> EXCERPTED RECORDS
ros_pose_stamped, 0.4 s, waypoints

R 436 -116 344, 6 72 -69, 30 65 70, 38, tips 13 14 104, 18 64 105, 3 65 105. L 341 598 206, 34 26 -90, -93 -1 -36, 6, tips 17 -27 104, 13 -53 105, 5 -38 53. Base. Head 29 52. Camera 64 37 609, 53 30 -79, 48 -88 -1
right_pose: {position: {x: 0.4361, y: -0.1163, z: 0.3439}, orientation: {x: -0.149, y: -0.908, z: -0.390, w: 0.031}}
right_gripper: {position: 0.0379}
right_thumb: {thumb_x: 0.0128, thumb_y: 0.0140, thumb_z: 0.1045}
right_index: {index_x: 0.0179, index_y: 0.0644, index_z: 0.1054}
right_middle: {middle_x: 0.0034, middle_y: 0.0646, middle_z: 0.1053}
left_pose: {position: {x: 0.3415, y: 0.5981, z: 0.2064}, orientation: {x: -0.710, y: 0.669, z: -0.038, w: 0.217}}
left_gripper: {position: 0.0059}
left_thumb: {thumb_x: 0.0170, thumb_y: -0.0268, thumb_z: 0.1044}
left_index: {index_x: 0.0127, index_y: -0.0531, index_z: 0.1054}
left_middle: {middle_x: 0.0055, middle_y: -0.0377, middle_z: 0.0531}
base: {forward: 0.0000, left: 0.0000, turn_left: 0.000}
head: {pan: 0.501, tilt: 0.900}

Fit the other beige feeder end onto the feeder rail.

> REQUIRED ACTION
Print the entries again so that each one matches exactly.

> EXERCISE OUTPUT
ros_pose_stamped, 0.4 s, waypoints

R 436 -116 344, 6 72 -69, 30 65 70, 38, tips 13 14 104, 18 64 105, 3 65 105. L 341 598 206, 34 26 -90, -93 -1 -36, 6, tips 17 -27 104, 13 -53 105, 5 -38 53. Base. Head 29 52. Camera 64 37 609, 53 30 -79, 48 -88 -1
right_pose: {position: {x: 0.4361, y: -0.1163, z: 0.3439}, orientation: {x: -0.149, y: -0.908, z: -0.390, w: 0.031}}
right_gripper: {position: 0.0379}
right_thumb: {thumb_x: 0.0128, thumb_y: 0.0140, thumb_z: 0.1045}
right_index: {index_x: 0.0179, index_y: 0.0644, index_z: 0.1054}
right_middle: {middle_x: 0.0034, middle_y: 0.0646, middle_z: 0.1053}
left_pose: {position: {x: 0.3415, y: 0.5981, z: 0.2064}, orientation: {x: -0.710, y: 0.669, z: -0.038, w: 0.217}}
left_gripper: {position: 0.0059}
left_thumb: {thumb_x: 0.0170, thumb_y: -0.0268, thumb_z: 0.1044}
left_index: {index_x: 0.0127, index_y: -0.0531, index_z: 0.1054}
left_middle: {middle_x: 0.0055, middle_y: -0.0377, middle_z: 0.0531}
base: {forward: 0.0000, left: 0.0000, turn_left: 0.000}
head: {pan: 0.501, tilt: 0.900}

Fit the other beige feeder end onto the feeder rail.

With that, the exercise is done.